Although the inventors should not be held to a particular theory of operation, it is believed that the structure of FIGS. 4 and 5 represents a controlled or non-homogeneous distribution of secondary fibers meltblown fibers within the matrix of meltblown fibers as described above. While the distribution of secondary fibers within the meltblown fiber matrix does not appear to follow a precise gradient pattern, a cross-section of the structure does appear to exhibit increasing concentrations of meltblown fibers approaching its exterior surfaces and decreasing concentrations of meltblown fibers approaching its interior portions. This distribution is believed to be especially advantageous because, although the concentration of meltblown fibers in the inner portions of the structure is reduced, sufficient amounts of meltblown fibers are still present so that the nonwoven structure has many of the desirable strength and integrity characteristics of a generally homogenous structure while also providing desirable abrasion resistance properties due to the presence of high concentrations of meltblown fibers adjacent the exterior surfaces of the structure.

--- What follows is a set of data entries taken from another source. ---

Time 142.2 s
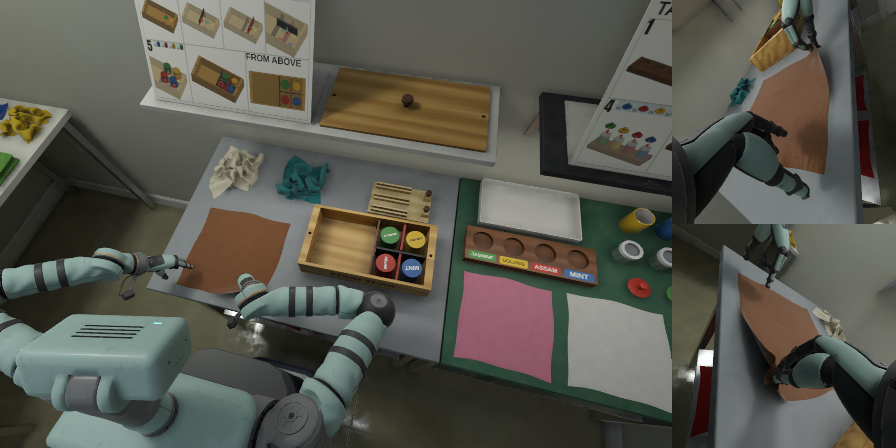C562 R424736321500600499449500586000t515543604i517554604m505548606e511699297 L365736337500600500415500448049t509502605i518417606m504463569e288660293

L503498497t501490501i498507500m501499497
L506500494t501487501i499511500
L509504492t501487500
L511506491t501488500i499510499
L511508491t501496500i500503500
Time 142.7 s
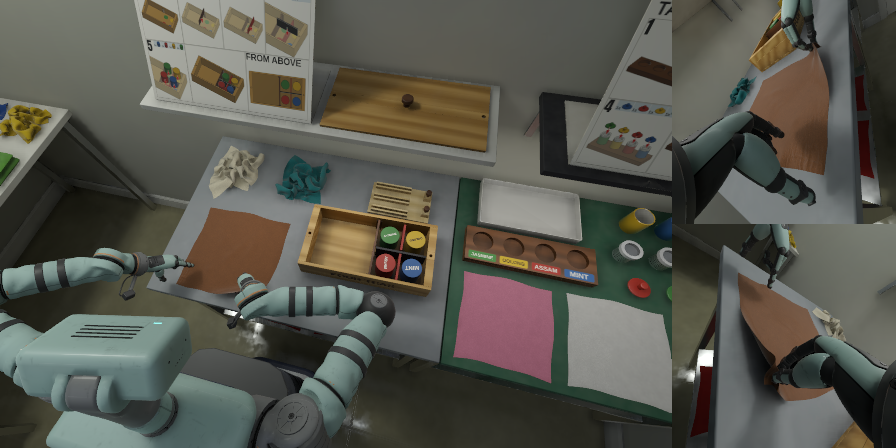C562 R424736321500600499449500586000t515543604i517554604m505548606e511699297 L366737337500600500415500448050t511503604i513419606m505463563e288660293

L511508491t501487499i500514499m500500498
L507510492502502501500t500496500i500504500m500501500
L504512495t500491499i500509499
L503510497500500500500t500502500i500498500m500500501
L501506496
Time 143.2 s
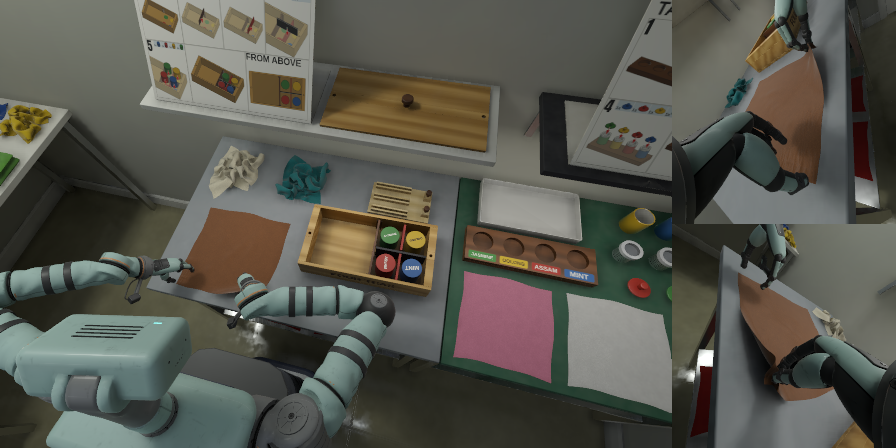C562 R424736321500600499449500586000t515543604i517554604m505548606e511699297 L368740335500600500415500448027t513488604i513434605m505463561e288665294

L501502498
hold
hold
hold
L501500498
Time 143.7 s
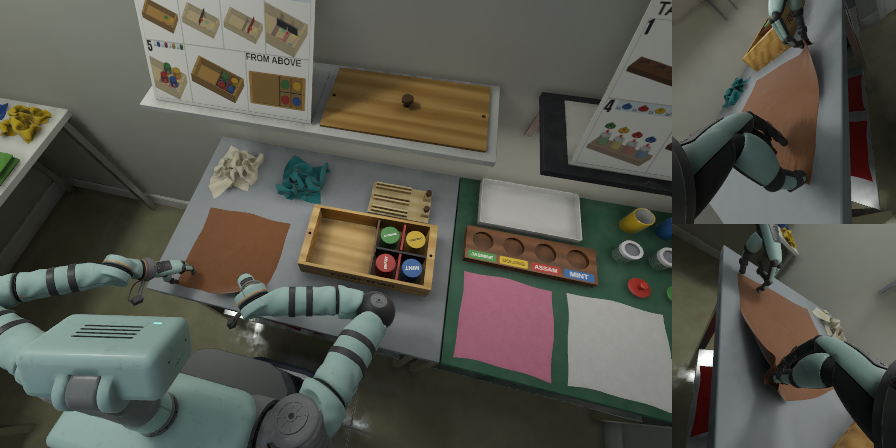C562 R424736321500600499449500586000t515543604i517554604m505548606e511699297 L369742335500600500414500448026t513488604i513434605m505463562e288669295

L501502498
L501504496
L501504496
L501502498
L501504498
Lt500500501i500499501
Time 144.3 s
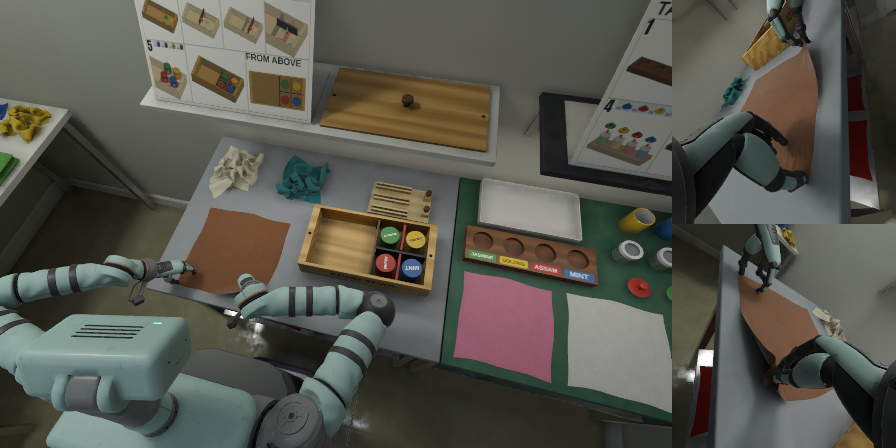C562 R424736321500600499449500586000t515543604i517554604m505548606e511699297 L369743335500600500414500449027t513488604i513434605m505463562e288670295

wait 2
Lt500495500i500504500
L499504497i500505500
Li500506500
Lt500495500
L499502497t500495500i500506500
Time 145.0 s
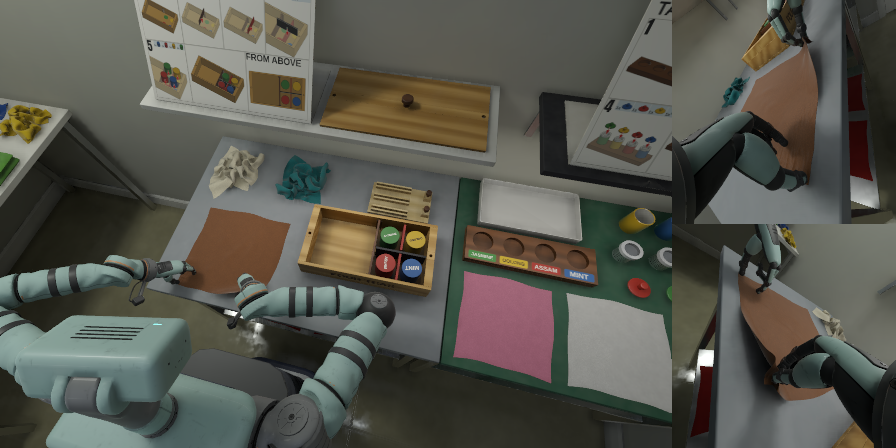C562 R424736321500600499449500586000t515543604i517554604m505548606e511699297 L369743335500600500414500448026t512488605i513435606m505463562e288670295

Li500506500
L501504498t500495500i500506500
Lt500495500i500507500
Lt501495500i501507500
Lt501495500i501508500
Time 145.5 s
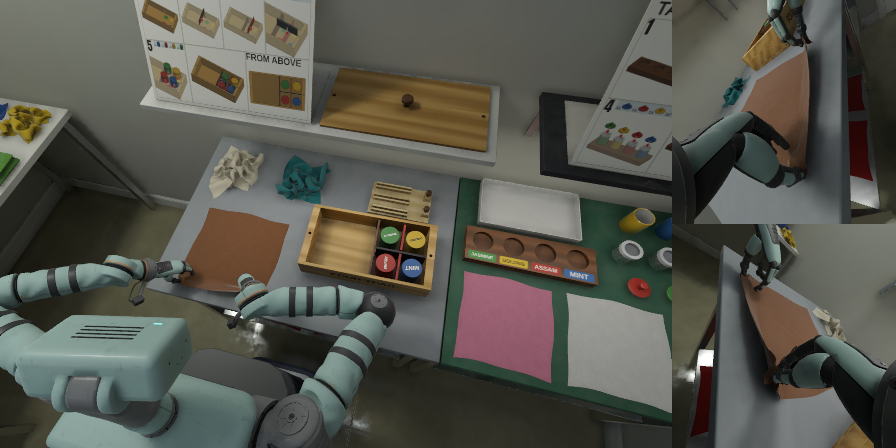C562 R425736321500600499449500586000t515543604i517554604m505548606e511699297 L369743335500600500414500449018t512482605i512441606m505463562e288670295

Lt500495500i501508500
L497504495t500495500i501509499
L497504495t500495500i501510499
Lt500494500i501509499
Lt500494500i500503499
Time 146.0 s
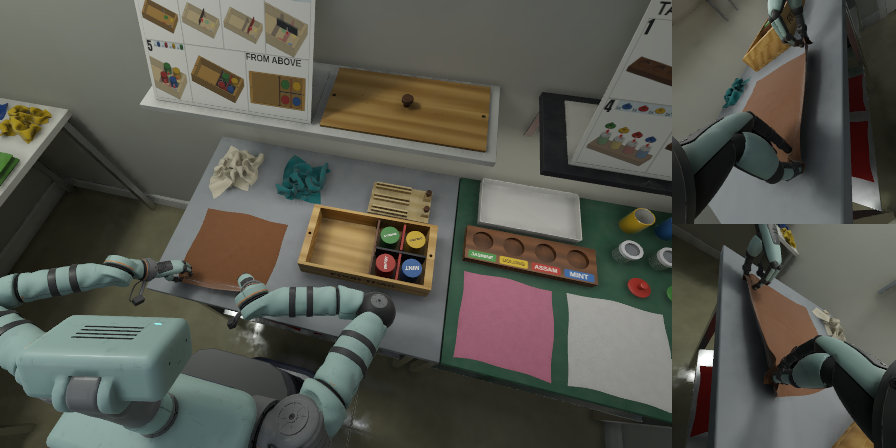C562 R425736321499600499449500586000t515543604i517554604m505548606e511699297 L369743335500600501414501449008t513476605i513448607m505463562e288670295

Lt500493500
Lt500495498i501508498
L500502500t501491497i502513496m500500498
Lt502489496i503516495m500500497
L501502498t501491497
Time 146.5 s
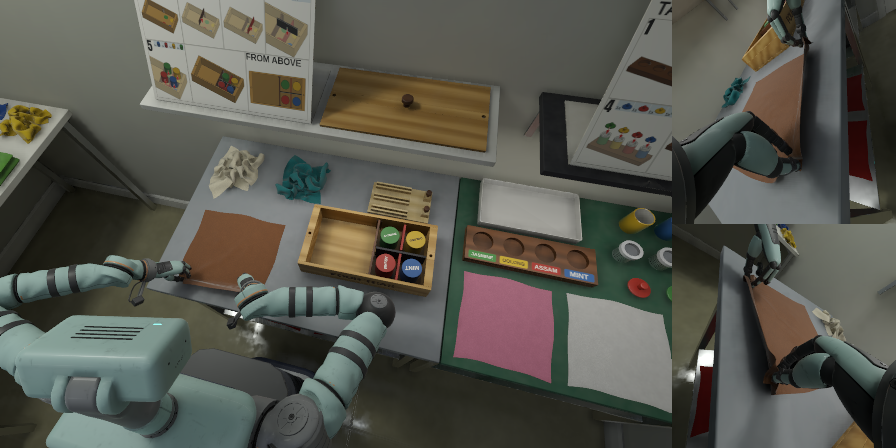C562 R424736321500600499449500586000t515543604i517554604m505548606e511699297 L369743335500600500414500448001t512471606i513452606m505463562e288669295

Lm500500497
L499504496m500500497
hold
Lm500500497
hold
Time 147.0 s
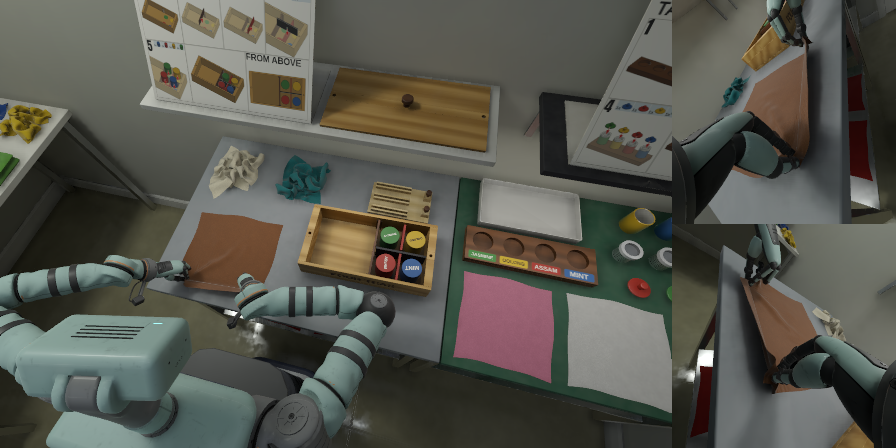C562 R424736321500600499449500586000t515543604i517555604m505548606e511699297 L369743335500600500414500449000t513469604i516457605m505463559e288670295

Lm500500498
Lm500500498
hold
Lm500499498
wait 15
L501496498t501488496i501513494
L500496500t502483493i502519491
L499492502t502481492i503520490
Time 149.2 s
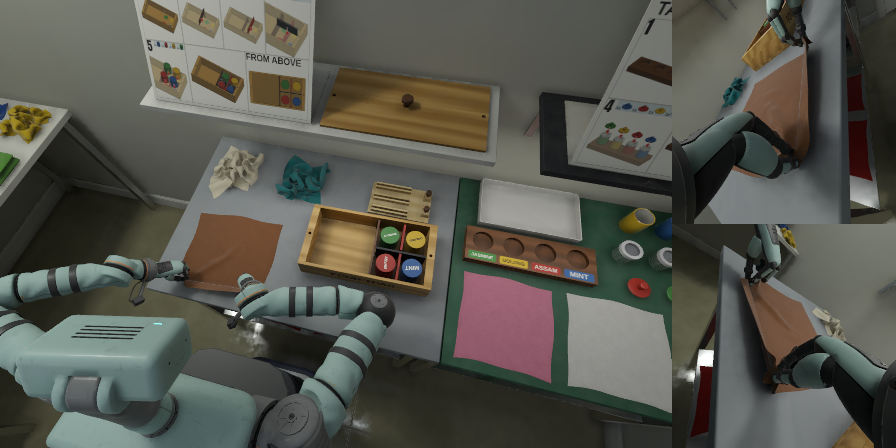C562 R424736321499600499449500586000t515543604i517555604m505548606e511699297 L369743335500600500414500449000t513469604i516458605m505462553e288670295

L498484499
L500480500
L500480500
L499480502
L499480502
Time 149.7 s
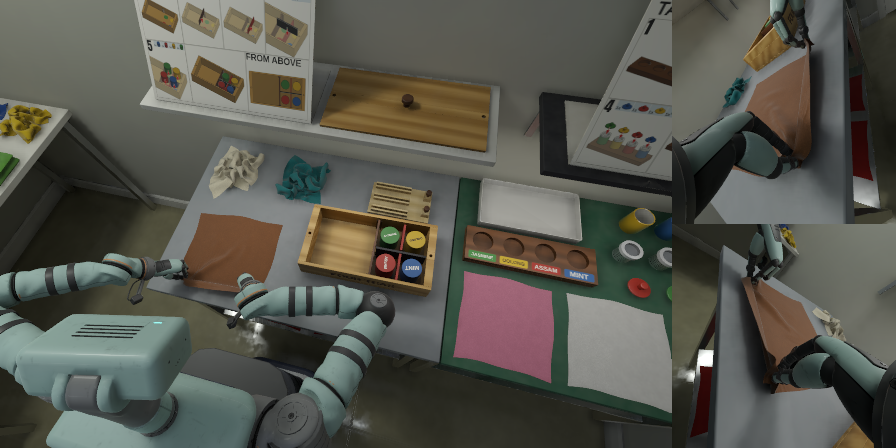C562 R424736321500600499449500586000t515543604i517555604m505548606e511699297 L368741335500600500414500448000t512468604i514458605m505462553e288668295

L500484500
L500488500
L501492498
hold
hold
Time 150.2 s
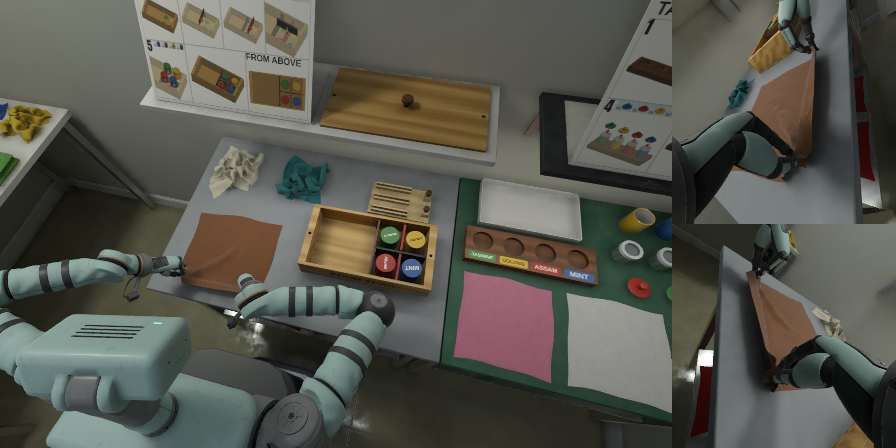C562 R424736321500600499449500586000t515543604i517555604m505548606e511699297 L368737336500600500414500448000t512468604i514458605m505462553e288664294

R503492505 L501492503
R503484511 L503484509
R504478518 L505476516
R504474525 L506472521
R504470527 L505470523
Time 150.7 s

FIG. 6 is a 20.7X (linear magnification) photomicrograph of an exemplary homogenous fibrous nonwoven composite structure.

FIG. 7 is a 67.3X (linear magnification) photomicrograph of the exemplary homogenous nonwoven composite structure shown in FIG. 6. The composite structure shown in FIGS. 6 and 7 is a substantially homogenous mixture of meltblown polypropylene fibers and wood pulp. The homogenous mixture is an example of the type of material typically produced utilizing conventional techniques for making fibrous nonwoven composite webs. As is evident from FIGS. 6 and 7, meltblown fibers and wood pulp are uniformly distributed throughout all sections of the composite structure. The distribution of meltblown fibers is substantially the same adjacent the exterior surfaces of the structure as in its interior portions.

FIG. 8 is a 20.7X (linear magnification) photomicrograph of an exemplary layered fibrous nonwoven composite structure. FIG. 9 is a 67.3X (linear magnification) photomicrograph of the exemplary layered fibrous nonwoven composite structure shown in FIG. 8. The composite structure shown in FIGS. 8 and 9 contains discrete layers of meltblown polypropylene fibers sandwiching a discrete layer of wood pulp. The photomicrographs show that meltblown fibers are substantially absent from the inner portion of the layered composite structure.

EXAMPLES

Tensile strength and elongation measurements of samples were made utilizing an Instron Model 1122 Universal Test Instrument in accordance with Method 5100 of Federal Test Method Standard No. 191A. Tensile strength refers to the maximum load or force (i.e., peak load) encountered while elongating the sample to break. Measurements of peak load were made in the machine and cross-machine directions for wet samples. The results are expressed in units of force (pounds) for samples that measured 1 inch wide by 6 inches long.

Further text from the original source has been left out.